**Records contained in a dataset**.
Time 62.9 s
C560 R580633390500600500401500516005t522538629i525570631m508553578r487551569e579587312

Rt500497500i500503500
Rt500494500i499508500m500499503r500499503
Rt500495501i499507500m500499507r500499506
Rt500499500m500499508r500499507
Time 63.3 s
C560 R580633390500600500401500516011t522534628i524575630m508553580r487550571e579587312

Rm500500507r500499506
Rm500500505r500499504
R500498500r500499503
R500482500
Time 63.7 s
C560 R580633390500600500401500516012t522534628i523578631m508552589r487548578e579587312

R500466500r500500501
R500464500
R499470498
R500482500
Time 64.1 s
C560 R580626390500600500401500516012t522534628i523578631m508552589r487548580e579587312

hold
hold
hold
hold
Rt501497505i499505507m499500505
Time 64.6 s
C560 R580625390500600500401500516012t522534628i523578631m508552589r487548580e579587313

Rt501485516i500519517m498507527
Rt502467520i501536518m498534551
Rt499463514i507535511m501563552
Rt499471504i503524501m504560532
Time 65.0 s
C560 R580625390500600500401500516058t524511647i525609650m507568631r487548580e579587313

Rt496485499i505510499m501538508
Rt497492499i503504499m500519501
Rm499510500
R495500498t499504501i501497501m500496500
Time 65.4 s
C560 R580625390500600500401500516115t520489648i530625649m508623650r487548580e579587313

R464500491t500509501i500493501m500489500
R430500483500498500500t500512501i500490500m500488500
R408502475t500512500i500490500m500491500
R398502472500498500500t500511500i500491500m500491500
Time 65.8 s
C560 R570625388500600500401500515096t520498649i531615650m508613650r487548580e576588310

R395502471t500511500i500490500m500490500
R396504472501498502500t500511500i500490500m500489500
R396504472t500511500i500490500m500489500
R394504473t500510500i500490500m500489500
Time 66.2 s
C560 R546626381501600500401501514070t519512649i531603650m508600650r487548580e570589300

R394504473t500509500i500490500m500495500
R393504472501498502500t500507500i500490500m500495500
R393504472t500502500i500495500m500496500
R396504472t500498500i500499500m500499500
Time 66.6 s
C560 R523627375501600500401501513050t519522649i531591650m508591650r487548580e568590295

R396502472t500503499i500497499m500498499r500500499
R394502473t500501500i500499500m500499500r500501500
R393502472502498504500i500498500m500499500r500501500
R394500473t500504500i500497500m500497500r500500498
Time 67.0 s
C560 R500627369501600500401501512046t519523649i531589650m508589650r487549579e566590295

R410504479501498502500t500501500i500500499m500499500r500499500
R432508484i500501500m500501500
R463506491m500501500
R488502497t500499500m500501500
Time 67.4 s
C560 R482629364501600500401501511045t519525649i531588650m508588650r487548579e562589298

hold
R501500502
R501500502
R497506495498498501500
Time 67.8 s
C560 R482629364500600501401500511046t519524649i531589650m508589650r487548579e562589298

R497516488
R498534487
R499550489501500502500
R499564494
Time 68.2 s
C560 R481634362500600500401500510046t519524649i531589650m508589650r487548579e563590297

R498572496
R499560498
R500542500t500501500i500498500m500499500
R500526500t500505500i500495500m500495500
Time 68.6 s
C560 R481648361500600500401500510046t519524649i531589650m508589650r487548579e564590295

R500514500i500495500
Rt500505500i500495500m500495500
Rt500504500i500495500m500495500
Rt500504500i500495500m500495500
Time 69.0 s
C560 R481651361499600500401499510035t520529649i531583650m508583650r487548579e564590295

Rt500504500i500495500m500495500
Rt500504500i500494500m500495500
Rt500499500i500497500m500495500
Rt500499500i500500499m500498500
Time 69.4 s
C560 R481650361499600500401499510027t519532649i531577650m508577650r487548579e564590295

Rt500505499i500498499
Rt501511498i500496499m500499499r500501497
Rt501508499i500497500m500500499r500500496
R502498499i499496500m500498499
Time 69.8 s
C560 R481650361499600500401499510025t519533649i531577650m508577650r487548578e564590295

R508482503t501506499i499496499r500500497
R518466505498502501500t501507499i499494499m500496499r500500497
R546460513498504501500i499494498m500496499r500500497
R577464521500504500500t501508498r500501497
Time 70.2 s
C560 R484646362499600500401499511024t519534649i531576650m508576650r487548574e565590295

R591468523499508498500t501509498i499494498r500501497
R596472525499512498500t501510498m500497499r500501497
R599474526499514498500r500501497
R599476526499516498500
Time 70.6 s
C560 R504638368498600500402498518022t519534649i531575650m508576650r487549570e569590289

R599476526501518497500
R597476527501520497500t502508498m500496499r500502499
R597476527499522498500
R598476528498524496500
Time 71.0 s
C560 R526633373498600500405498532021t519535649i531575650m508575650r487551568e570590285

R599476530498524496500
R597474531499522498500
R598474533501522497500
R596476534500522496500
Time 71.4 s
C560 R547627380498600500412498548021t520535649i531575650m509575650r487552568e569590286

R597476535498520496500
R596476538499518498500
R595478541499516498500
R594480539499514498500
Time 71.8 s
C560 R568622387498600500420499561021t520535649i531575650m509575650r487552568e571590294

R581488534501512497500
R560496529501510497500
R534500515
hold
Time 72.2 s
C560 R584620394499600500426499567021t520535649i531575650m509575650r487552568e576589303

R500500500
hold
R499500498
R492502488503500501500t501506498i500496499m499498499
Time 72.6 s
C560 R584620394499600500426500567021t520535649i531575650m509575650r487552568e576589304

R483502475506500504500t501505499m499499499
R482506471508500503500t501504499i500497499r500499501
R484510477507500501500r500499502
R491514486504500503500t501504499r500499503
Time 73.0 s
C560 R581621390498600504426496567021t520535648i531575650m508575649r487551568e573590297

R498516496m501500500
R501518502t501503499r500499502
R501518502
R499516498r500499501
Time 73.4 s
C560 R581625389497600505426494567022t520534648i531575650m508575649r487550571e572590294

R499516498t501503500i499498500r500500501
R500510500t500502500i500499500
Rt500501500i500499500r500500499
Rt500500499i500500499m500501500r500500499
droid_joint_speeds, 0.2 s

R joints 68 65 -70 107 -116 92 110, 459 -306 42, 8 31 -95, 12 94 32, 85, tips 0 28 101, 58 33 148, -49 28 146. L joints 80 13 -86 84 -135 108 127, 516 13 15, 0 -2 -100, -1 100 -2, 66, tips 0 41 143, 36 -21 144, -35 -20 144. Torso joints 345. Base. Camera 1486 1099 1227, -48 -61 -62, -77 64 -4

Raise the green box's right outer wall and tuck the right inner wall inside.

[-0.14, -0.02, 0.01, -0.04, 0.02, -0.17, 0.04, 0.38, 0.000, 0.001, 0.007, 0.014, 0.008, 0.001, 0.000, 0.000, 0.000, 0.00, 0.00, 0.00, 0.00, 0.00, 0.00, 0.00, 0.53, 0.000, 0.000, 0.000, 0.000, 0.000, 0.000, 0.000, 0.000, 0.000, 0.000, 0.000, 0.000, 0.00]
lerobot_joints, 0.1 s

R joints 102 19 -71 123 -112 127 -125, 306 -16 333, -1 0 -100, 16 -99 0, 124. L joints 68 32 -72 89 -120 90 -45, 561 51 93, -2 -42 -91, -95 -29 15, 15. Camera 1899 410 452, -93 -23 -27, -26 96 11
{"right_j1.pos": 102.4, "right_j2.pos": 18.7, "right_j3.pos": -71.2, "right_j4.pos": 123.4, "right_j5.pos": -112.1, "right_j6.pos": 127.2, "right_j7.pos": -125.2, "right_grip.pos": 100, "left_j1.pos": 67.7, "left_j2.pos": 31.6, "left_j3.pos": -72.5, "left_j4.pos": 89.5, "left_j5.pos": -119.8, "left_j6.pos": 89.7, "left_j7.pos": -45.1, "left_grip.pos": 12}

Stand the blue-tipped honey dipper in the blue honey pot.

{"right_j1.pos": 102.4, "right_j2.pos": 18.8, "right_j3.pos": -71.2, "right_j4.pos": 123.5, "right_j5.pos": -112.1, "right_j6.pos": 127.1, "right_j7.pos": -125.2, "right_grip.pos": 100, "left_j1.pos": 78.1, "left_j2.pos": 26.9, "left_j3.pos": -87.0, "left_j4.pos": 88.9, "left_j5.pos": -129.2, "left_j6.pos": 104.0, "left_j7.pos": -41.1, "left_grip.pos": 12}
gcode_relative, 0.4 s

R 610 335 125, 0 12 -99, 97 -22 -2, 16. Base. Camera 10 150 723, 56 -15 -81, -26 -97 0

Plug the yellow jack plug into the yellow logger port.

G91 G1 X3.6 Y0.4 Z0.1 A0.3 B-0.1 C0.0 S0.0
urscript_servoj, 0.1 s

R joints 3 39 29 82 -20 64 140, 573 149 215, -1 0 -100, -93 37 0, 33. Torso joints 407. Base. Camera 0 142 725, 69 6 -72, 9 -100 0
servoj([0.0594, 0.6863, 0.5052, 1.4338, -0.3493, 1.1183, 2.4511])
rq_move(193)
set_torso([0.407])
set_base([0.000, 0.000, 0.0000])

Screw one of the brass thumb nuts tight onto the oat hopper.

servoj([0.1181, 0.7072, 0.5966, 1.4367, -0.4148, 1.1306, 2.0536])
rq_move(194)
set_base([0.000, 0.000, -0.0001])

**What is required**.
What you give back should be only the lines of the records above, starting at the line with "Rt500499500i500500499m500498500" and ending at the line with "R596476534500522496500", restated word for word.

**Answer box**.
Rt500499500i500500499m500498500
Time 69.4 s
C560 R481650361499600500401499510027t519532649i531577650m508577650r487548579e564590295

Rt500505499i500498499
Rt501511498i500496499m500499499r500501497
Rt501508499i500497500m500500499r500500496
R502498499i499496500m500498499
Time 69.8 s
C560 R481650361499600500401499510025t519533649i531577650m508577650r487548578e564590295

R508482503t501506499i499496499r500500497
R518466505498502501500t501507499i499494499m500496499r500500497
R546460513498504501500i499494498m500496499r500500497
R577464521500504500500t501508498r500501497
Time 70.2 s
C560 R484646362499600500401499511024t519534649i531576650m508576650r487548574e565590295

R591468523499508498500t501509498i499494498r500501497
R596472525499512498500t501510498m500497499r500501497
R599474526499514498500r500501497
R599476526499516498500
Time 70.6 s
C560 R504638368498600500402498518022t519534649i531575650m508576650r487549570e569590289

R599476526501518497500
R597476527501520497500t502508498m500496499r500502499
R597476527499522498500
R598476528498524496500
Time 71.0 s
C560 R526633373498600500405498532021t519535649i531575650m508575650r487551568e570590285

R599476530498524496500
R597474531499522498500
R598474533501522497500
R596476534500522496500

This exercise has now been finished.